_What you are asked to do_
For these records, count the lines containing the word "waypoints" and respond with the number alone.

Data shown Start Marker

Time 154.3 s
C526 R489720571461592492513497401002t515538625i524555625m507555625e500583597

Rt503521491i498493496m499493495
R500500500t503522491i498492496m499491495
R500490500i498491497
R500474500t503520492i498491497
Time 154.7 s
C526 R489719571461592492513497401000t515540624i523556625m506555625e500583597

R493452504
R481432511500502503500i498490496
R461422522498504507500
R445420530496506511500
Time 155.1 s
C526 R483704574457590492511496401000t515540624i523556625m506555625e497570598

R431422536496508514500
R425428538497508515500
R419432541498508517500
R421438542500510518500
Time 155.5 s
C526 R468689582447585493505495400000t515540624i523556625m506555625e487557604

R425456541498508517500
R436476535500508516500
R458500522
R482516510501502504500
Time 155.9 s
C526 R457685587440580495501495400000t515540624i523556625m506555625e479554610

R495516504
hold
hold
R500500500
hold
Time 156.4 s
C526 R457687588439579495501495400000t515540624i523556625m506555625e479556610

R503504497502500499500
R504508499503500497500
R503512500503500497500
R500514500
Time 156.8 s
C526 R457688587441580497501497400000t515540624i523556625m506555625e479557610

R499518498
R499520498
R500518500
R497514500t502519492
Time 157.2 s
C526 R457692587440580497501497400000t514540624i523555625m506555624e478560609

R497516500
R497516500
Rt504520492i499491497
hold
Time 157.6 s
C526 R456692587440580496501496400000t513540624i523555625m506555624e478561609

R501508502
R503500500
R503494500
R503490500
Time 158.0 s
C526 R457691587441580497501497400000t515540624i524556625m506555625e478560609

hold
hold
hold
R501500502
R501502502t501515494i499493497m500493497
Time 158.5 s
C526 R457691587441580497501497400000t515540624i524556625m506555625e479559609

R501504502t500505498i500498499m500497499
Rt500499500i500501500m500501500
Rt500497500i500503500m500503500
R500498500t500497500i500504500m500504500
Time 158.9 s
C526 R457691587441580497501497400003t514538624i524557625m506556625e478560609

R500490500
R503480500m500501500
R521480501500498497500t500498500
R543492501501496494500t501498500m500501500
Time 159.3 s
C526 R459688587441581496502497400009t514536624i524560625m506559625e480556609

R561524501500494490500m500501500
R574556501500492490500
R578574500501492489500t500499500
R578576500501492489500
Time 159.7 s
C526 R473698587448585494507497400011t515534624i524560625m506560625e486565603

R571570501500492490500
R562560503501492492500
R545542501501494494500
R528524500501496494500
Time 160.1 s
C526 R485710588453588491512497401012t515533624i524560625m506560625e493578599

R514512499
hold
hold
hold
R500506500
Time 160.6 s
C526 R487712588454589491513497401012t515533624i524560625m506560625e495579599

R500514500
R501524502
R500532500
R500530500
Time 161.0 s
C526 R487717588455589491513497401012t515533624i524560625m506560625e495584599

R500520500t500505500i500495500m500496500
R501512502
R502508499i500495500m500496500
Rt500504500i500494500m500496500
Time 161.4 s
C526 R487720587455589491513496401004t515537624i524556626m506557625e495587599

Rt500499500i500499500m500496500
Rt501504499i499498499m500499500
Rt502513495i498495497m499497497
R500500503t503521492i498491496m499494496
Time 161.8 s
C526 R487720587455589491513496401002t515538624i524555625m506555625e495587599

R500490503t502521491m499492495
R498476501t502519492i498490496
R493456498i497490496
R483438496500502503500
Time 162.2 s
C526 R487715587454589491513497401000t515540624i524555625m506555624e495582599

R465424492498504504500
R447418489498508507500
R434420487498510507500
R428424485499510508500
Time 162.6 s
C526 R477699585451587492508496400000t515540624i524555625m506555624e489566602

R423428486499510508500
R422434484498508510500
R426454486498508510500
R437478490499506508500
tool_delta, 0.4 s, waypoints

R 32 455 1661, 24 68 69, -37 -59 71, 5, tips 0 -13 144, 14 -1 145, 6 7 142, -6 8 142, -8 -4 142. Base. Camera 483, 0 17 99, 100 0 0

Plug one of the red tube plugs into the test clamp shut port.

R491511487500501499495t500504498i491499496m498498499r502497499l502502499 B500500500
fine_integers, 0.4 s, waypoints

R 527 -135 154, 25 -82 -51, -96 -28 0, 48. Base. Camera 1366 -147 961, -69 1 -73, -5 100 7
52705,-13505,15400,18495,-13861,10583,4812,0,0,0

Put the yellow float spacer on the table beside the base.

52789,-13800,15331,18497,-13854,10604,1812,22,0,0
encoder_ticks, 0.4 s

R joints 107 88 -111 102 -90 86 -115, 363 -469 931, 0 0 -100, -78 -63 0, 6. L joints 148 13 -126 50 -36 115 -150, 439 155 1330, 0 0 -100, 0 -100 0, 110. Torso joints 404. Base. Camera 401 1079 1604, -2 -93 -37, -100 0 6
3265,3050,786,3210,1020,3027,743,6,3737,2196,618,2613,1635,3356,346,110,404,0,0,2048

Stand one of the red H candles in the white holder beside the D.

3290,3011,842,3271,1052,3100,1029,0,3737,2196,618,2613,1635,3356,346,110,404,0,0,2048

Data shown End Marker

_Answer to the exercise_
2